Las beatificaciones del 28-O
Mártires de la fe (pero también de España)
José Javier Esparza
25 de octubre de 2007
Hace muchos años que comenzó el proceso de beatificación de esos 498 mártires españoles, asesinados durante nuestra guerra civil, que serán formalmente proclamados beatos el próximo domingo. Hubo otros antes que ellos; también los habrá después, porque las cifras de la persecución religiosa en la España del Frente Popular fueron espeluznantes. La Iglesia ha querido desligar esta ceremonia de querellas propiamente nacionales como la Ley de Memoria Histórica; ha hecho bien. Sin embargo, la realidad histórica fue la que fue: esa gente murió asesinada por los mismos que hoy se proclaman defensores de la libertad y la democracia.
José Javier Esparza
La beatificación de 498 mártires españoles de la guerra civil debe servir para que la verdad histórica se imponga sobre tanta mentira y tanta falsificación como se alienta hoy desde el poder. La realidad de los hechos fue simplemente esta: en España, el 18 de julio de 1936, y al calor de la guerra civil, los partidos y sindicatos de izquierda emprendieron una revolución; dentro de esa revolución, la aniquilación física del enemigo “de clase” fue cosa cotidiana; fruto de tal política revolucionaria, tolerada cuando no alentada por las instituciones que controlaba el Frente Popular, fueron asesinadas unas 60.000 personas; en numerosísimos casos que es imposible cuantificar, la causa del asesinato fue la fe católica de la víctima; de entre éstos, el número de víctimas consagradas –sacerdotes, monjas, frailes- se eleva a una cifra mínima de 6.835 personas, con frecuencia después de sufrir torturas abominables.
Los 498 próximos beatos forman parte de ese inmenso crimen que fue la represión republicana. El hecho de que en el otro lado de la guerra también hubiera persecución y muerte no disminuye ni en un ápice la responsabilidad del Frente Popular. La Iglesia española, en el proceso de beatificación, define a los 498 como “mártires de la fe”, título que puede parecer aséptico.

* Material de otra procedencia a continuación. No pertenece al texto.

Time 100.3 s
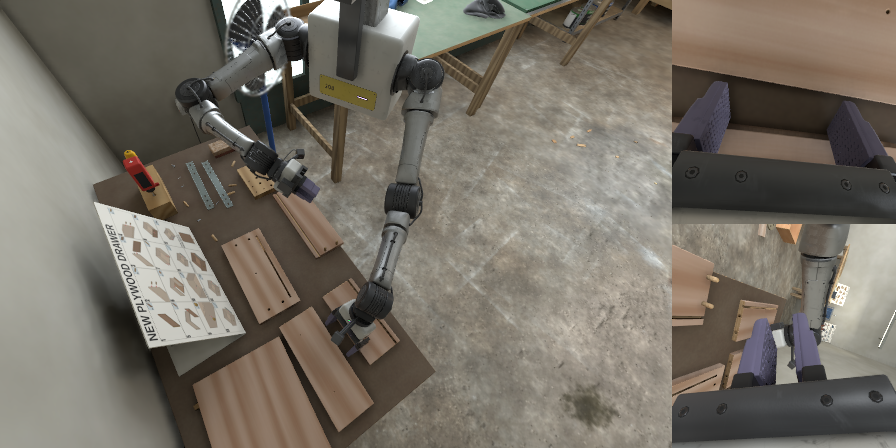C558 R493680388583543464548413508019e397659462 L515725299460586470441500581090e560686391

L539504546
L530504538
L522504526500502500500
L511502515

Desde el punto de vista estrictamente eclesial es una definición comprensible, pues a los mártires de todos los tiempos no se los beatifica por haber sido asesinados ni tampoco por la cualidad del asesino, sino por el hecho de haber entregado su vida en nombre de Dios y de la Iglesia. Pero si desde el punto de vista eclesial es una definición comprensible, desde el punto de vista histórico no es una definición suficiente. Aquí, en esta otra perspectiva, es imprescindible preguntarse por la identidad del martirizador, y esa se corresponde con las fuerzas políticas y sindicales que respaldaron al Frente Popular en 1936.
Hoy ningún historiador serio pone en duda la realidad de la persecución religiosa. Los intentos por paliar ese crimen tienden a la falsificación de los hechos. Todos los autores que se han inclinado sobre la cuestión –Martín Rubio, Guijarro, el clásico estudio de Montero- son taxativos. La prueba documental es abrumadora. La Iglesia católica comenzó a ser perseguida menos de un mes después de la proclamación de la II República. La pasividad oficial –cuando no la connivencia del poder con los agresores- permitió que la persecución se enquistara en la vida pública. Las primeras víctimas mortales cayeron durante la revolución de octubre de 1934. El comienzo de la guerra civil dio la señal para que la violencia antirreligiosa estallara. En muy pocas semanas, la mayoría de los templos ardió en la España del Frente Popular, mientras se asesinaba impunemente a los religiosos y a los seglares que se habían señalado por su fe. ¿Quiénes son los asesinos? Las milicias de la CNT/FAI, el PSOE y el PCE, fundamentalmente, dirigidas y armadas por sus cuadros políticos. Habrá que esperar a las protestas del nacionalista vasco Irujo, en el seno del propio Gobierno republicano, para que la ola de muerte se atenúe. Eso no ocurre hasta bien entrada la primavera de 1937. En julio de ese año, cuando los obispos españoles publican su carta colectiva, la cifra de religiosos asesinados supera ya los 5.000; es decir, la mayor parte de la represión ha sido ejecutada en menos de un año. Después, la intensidad de las muertes disminuirá, pero no la represión. En Barcelona, en los últimos meses de la guerra, el temible SIM “republicano” todavía perseguirá a quienes oficiaban misas clandestinas en sus domicilios; los detenidos eran enviados a campos de trabajo forzado; no pocos de ellos pertenecían al nacionalismo catalán.
Es deplorable que la izquierda española actual, en vez de someter a juicio su propia historia y aplicar la conveniente autocrítica, haya optado hoy por la glorificación falsaria de una época y unas gentes que tuvieron muy poco de glorioso. Cuanto más tiempo tarde la izquierda española en mirar de frente a su propio pasado, más se enrarecerá nuestra vida pública con las consecuencias funestas de una peligrosa alucinación. Los 498 próximos beatos deberían servir para que la sociedad española despierte de esta pesadilla revanchista en la que nos ha sumergido la Ley de Memoria Histórica.